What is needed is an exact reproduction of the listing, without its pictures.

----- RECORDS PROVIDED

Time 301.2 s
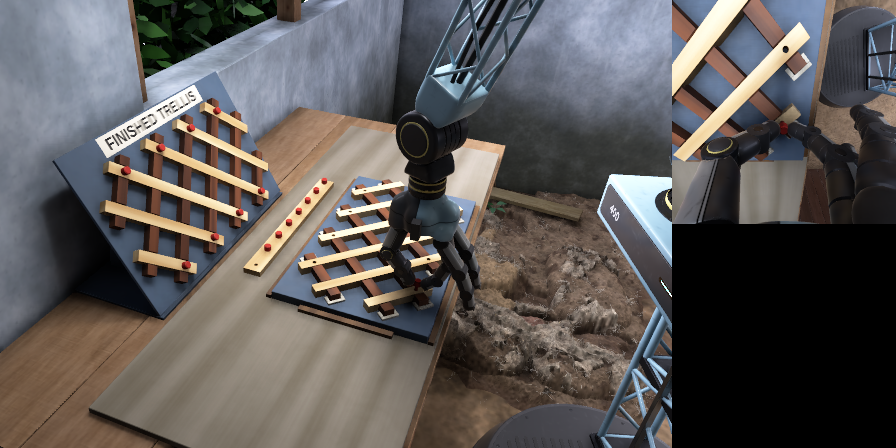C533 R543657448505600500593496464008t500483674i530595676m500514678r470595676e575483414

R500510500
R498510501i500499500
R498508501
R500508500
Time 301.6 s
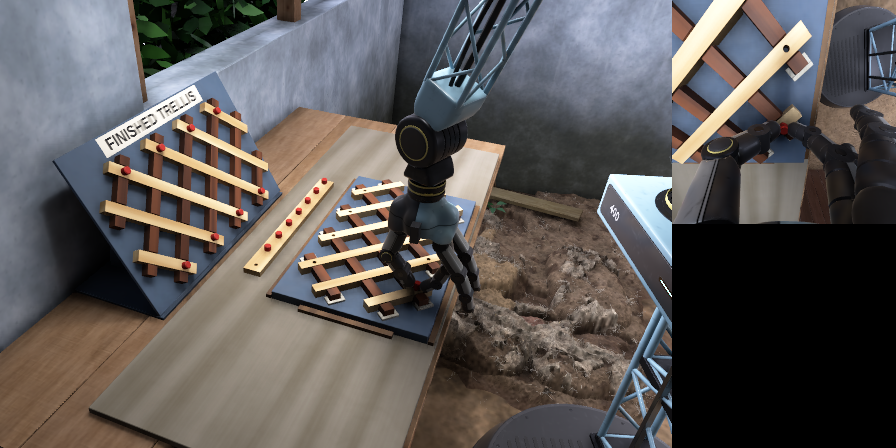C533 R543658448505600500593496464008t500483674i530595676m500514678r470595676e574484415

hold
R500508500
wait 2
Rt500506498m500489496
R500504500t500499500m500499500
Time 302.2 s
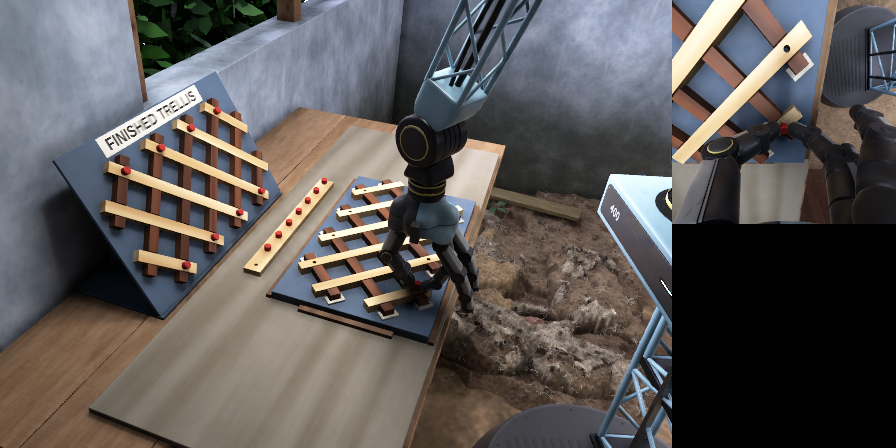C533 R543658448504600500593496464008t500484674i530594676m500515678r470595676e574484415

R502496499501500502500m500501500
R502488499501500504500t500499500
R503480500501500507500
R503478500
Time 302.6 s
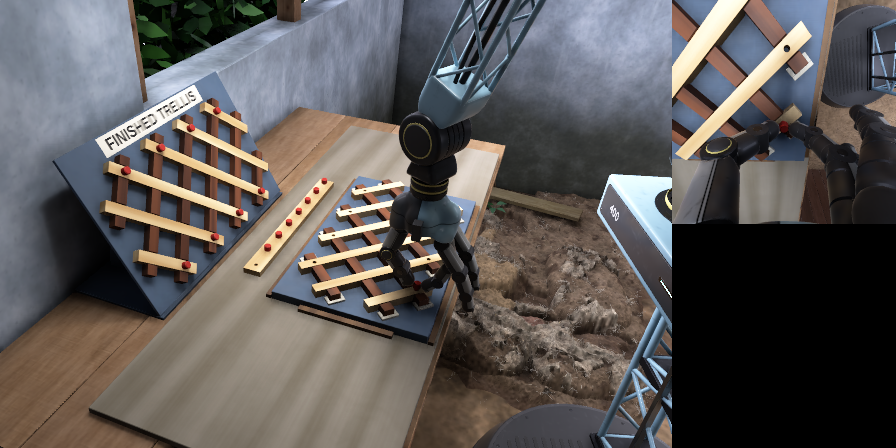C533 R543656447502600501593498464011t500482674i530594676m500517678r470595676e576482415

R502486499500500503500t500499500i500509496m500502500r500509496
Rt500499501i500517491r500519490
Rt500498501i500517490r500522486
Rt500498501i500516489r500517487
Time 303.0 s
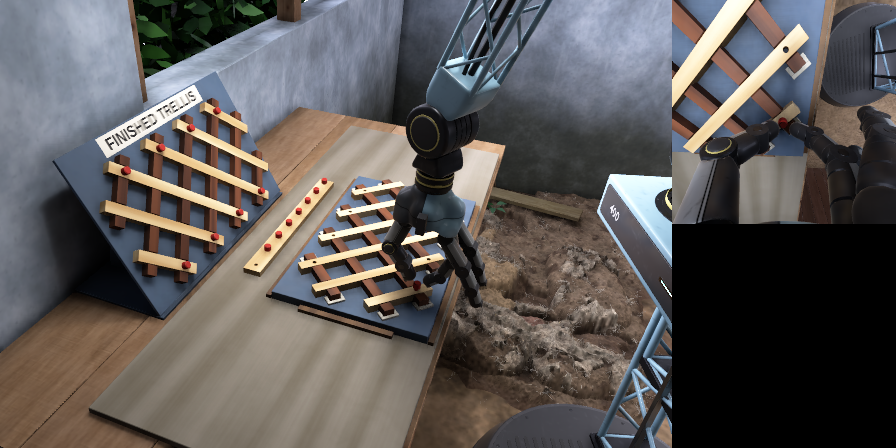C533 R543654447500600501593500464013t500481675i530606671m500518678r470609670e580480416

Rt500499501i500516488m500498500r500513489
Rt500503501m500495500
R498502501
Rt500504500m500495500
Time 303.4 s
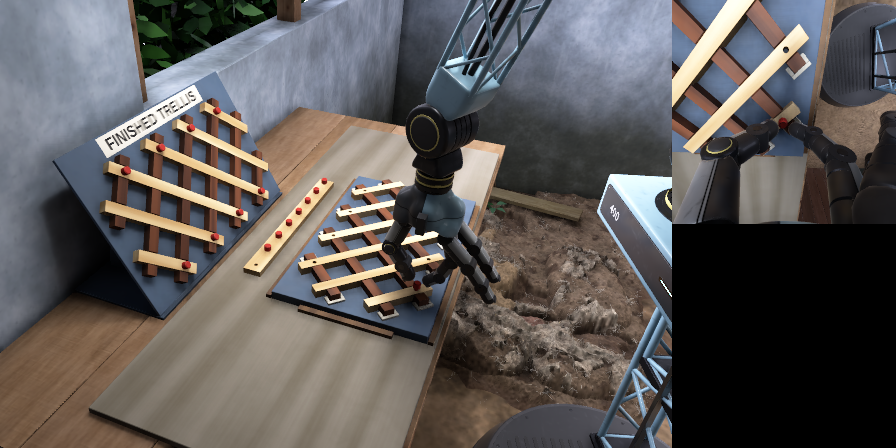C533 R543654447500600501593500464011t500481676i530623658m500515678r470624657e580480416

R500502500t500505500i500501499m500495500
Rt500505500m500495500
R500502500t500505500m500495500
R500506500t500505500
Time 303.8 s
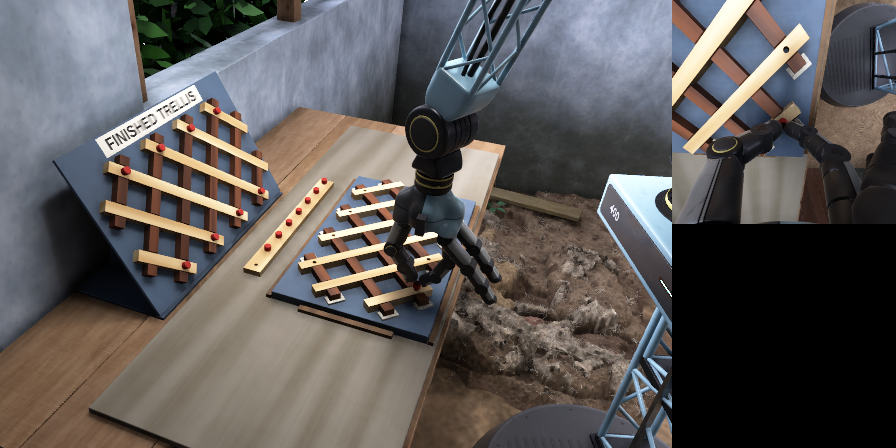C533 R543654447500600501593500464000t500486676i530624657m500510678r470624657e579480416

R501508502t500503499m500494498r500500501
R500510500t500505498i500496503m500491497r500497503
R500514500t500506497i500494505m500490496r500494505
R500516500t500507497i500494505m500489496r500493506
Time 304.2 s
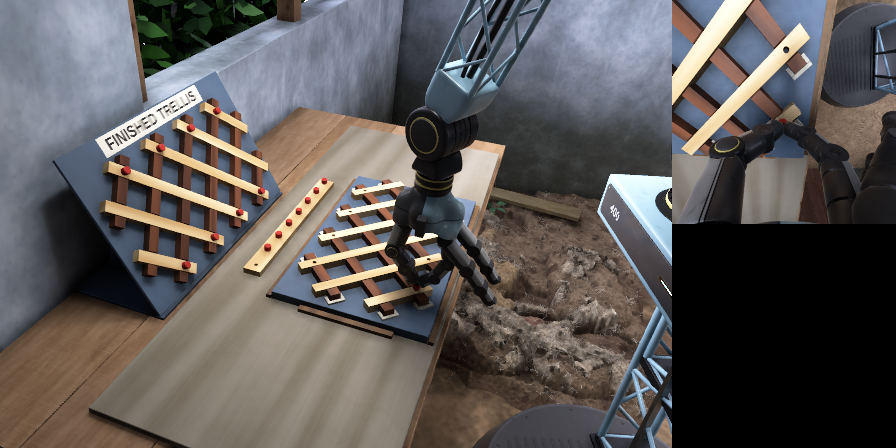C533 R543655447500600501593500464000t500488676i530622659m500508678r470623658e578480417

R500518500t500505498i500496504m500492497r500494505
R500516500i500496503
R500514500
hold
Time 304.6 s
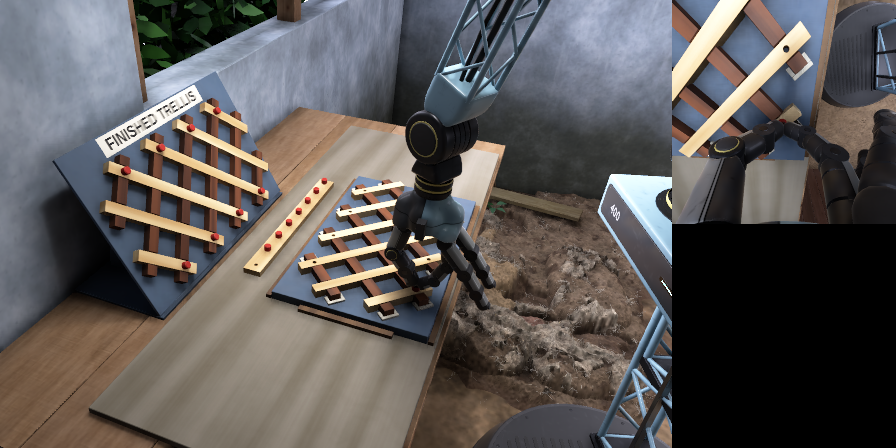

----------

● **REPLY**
Time 301.2 s
C533 R543657448505600500593496464008t500483674i530595676m500514678r470595676e575483414

R500510500
R498510501i500499500
R498508501
R500508500
Time 301.6 s
C533 R543658448505600500593496464008t500483674i530595676m500514678r470595676e574484415

hold
R500508500
wait 2
Rt500506498m500489496
R500504500t500499500m500499500
Time 302.2 s
C533 R543658448504600500593496464008t500484674i530594676m500515678r470595676e574484415

R502496499501500502500m500501500
R502488499501500504500t500499500
R503480500501500507500
R503478500
Time 302.6 s
C533 R543656447502600501593498464011t500482674i530594676m500517678r470595676e576482415

R502486499500500503500t500499500i500509496m500502500r500509496
Rt500499501i500517491r500519490
Rt500498501i500517490r500522486
Rt500498501i500516489r500517487
Time 303.0 s
C533 R543654447500600501593500464013t500481675i530606671m500518678r470609670e580480416

Rt500499501i500516488m500498500r500513489
Rt500503501m500495500
R498502501
Rt500504500m500495500
Time 303.4 s
C533 R543654447500600501593500464011t500481676i530623658m500515678r470624657e580480416

R500502500t500505500i500501499m500495500
Rt500505500m500495500
R500502500t500505500m500495500
R500506500t500505500
Time 303.8 s
C533 R543654447500600501593500464000t500486676i530624657m500510678r470624657e579480416

R501508502t500503499m500494498r500500501
R500510500t500505498i500496503m500491497r500497503
R500514500t500506497i500494505m500490496r500494505
R500516500t500507497i500494505m500489496r500493506
Time 304.2 s
C533 R543655447500600501593500464000t500488676i530622659m500508678r470623658e578480417

R500518500t500505498i500496504m500492497r500494505
R500516500i500496503
R500514500
hold
Time 304.6 s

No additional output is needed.